In June, after listening to the views of thousands of Boots pharmacists, the PDA submitted the 2021 pay claim. The union believes the claim is well researched, evidence-based, realistic and reflects the views of the employees in the Bargaining Unit. Fundamentally it signals the very clear message received from pharmacists at Boots that they believe it is time for an increase that begins to restore the purchasing power of their income, back to at least 2015 levels.
The economic analysis within the claim included comparisons of the level of increase awarded to any pharmacist classified as “performing”, who was already being paid the so-called “market rate” for the job, vs. inflation. The “market rate” is a figure calculated by the company for each job to be equivalent to the (median) average salary paid to pharmacists for that role by other employers. Boots salary ranges are then set at 80-120% of that figure.
History of recent Boots pay awards vs. price inflation:
Year | 2016 | 2017 | 2018 | 2019 | 2020 |
RPI(%) | 1.80 | 3.60 | 3.30 | 2.60 | 1.50 |
CPIH(%) | 1.00 | 2.60 | 2.30 | 1.70 | 1.00 |
CPI(%) | 0.70 | 2.70 | 2.50 | 1.80 | 0.90 |
Boots Pay Award(%) | 1.00 | 1.00 | 1.00 | 1.80 | 0.00 |
As can be seen, over the last 5 years, only twice has the Boots salary increment for such a pharmacist exceeded any measure of inflation (CPI in 2016 and CPIH in 2019). The increment has been significantly below RPI every single year since 2016.
A significant proportion of Boots pharmacists tell the PDA that they are paid below-average salaries by the company, i.e. between 80-99% of the so-called market rate. Although some of these individuals may have had higher percentage increases in some years, many report that they still remain below the market median rate. The PDA has created a ready reckoner tool on the union website for such members to understand where their pay sits in the pay range. The union also included in the pay claim a requirement that pharmacists’ rewards are reviewed by their managers to discuss their individual circumstances.
Pay talks commenced in July and the PDA listened carefully to the management position, seeking to be flexible to reach an agreement acceptable to both sides. At no point in the months of negotiations has the above data, demonstrating the reduction in the value of pharmacists’ pay, been disputed by the company.
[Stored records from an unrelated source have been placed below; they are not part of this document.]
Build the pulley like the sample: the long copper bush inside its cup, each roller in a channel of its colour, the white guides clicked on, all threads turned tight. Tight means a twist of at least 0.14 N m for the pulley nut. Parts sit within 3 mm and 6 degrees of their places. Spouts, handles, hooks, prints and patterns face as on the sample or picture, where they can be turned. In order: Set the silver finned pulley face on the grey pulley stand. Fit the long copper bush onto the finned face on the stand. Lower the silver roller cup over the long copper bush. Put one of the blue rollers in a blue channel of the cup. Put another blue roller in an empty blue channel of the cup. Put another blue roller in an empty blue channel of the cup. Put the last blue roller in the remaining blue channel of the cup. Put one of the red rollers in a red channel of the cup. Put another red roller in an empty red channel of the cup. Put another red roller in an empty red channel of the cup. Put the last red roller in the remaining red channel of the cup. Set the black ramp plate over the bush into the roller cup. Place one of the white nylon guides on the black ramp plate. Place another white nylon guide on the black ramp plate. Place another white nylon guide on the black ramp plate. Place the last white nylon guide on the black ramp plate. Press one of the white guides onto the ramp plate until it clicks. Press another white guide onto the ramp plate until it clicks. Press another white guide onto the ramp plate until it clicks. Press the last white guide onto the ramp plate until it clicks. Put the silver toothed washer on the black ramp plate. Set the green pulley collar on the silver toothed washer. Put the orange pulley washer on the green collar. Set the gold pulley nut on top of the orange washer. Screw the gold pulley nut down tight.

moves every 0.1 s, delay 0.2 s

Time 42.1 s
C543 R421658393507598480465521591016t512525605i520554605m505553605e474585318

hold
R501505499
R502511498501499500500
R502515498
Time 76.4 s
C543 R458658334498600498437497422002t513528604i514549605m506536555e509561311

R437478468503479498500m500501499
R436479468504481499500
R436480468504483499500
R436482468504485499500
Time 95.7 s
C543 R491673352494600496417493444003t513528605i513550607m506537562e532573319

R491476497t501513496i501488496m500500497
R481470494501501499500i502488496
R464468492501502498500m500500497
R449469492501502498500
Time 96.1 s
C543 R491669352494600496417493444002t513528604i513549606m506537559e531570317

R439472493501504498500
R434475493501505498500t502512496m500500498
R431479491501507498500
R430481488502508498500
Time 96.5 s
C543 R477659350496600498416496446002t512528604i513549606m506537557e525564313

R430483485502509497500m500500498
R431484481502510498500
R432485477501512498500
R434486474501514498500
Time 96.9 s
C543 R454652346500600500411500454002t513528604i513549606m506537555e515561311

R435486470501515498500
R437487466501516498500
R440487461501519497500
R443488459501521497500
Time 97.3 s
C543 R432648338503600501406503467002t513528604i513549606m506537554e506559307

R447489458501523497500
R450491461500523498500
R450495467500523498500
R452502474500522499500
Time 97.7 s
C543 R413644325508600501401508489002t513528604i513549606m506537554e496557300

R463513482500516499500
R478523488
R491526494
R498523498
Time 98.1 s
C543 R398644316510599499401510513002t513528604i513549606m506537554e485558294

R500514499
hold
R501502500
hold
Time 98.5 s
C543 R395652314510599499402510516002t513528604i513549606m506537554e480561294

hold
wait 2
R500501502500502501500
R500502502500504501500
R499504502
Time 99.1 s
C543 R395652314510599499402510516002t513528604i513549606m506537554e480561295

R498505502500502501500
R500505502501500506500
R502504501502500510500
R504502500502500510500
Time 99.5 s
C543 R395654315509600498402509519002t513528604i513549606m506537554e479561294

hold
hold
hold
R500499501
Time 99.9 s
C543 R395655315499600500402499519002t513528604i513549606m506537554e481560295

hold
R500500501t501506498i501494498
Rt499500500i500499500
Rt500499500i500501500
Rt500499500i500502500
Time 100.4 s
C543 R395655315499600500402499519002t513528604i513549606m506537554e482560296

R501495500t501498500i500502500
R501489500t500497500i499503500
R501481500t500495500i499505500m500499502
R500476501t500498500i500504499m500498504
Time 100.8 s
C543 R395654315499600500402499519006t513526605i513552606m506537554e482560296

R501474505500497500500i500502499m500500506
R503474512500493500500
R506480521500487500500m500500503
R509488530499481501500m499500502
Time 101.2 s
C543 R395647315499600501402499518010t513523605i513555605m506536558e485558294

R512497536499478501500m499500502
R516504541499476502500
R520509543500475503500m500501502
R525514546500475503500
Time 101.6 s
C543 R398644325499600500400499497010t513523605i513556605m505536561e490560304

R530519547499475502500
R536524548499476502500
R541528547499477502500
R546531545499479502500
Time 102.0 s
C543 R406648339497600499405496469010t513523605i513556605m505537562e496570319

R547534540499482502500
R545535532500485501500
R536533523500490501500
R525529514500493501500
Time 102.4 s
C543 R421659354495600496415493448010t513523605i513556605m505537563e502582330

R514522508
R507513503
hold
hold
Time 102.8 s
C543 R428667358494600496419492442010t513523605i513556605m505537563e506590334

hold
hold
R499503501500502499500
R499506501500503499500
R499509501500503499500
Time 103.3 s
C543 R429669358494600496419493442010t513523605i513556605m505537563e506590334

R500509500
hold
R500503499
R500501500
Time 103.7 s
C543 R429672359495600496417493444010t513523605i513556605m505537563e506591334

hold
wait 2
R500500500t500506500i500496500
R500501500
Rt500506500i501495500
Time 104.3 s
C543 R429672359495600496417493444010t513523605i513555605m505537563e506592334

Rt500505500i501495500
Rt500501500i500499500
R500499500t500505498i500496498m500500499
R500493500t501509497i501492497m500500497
As an agreement was looking unlikely, in September the PDA Union negotiating team exchanged correspondence with Chief Executive, Sebastian James, who confirmed that the negotiating team led by the Stores Director – Pharmacy reported direct to him about the pay talks. Mr James also arranged for Chief Financial Officer, Michael Snape to join one of the negotiation meetings, where he confirmed that the Stores Director – Pharmacy, Anne Higgins, is the decision-maker with the necessary authority to decide the pay award for pharmacists.
After Boots pharmacists rejected a further sub-inflation increase of just 2% this year, the media reported that an official Boots spokesperson claimed that the pay offer was “substantial” and that “Over the course of the last five years, we have awarded overall pay rises to our pharmacists that have exceeded the consumer price index”.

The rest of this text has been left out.